The trade-off is real. If twenty specs fail with twenty different errors, the circuit breaker still picks one and assumes the others are related. In practice that almost never happens (when a regression run has twenty failures, they're almost always env-correlated). The cost of being wrong is small (one developer manually checks two or three other specs). The cost of not having the circuit breaker is a Slack channel storm and a budget spike.

07 / the Slack notification

This is where the system meets the human. I won't repeat the design from the last post, but two specifics for this use case:

• One colored attachment per failing spec. Red for app bug (the developer needs to look). Amber for flake and script bug (caution, not urgent). Gray for infrastructure and environment (out of dev's hands).
• @-mention only when an investigation failed to complete (timeouts, container errors). Successful investigations don't ping anyone. A green run with all flakes is silent. Real issues are loud.

The principle is make the silence meaningful. A flat unstyled "5 specs failed, see report" tells the developer nothing about urgency. The colored bars communicate priority before the developer reads a word.

08 / the economics, revisited

For comparison with the cheap-classifier approach from the start of this post:

The agent's accuracy is high because it does the work a senior QA does. That includes the cheapest and most decisive piece of work: re-running the spec. Most failures resolve themselves on re-run. The ones that don't are the ones worth a developer's time.

09 / what this unlocks

Three things, in order of how surprising they were to me:

• Slack channel quiet again. When the agent runs first, the developer only sees the failures that matter. The "is this me?" reflex stops firing on every red CI run.
• Pre-PR confidence. Some developers now wait for the agent's report before opening the PR for review. The agent's verdict is a first-pass smell test that catches obvious regressions cheaply.
• Triage knowledge compounds. Every Claude Code investigation writes a structured verdict and reasoning to the database. Over time that's a corpus of "here's what this kind of failure usually means," queryable, diffable. The next iteration of the agent can read its own history.

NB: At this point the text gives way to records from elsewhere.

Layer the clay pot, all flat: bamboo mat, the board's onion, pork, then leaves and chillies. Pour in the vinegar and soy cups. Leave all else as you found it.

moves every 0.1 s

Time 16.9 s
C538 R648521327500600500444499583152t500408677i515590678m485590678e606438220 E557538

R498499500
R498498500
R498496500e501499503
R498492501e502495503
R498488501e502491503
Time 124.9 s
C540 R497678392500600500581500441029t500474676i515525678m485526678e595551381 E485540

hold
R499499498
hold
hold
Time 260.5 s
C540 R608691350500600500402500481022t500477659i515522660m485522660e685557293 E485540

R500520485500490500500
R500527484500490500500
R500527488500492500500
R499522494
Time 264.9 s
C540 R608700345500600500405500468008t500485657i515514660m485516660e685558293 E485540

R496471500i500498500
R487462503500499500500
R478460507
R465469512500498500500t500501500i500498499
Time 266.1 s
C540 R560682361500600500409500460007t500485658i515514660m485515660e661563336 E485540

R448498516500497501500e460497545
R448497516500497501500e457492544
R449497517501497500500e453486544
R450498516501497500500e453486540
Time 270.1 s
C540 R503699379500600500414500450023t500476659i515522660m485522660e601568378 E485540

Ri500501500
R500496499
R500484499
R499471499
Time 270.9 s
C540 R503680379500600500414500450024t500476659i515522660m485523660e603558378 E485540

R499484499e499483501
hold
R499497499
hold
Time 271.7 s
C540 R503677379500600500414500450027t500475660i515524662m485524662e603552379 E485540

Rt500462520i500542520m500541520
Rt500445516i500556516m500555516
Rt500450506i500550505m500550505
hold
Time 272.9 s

10 / closing, and what's next

The two posts in this series describe two parallel uses of the same idea: containerized Claude Code agents as a workhorse for QA. Manual exploratory testing on every deploy. Failure triage on every regression. Both run on the same docker-agent infrastructure, both use the same slash-command-as-DSL pattern, both produce structured Slack reports, both bill against a flat-rate subscription.

The next post in this series, if I write one, will probably be about the workbench repo as institutional knowledge: how I keep slash commands fresh, how I onboard a new QA engineer onto it, and how the version-controlled corpus is starting to look like documentation that maintains itself.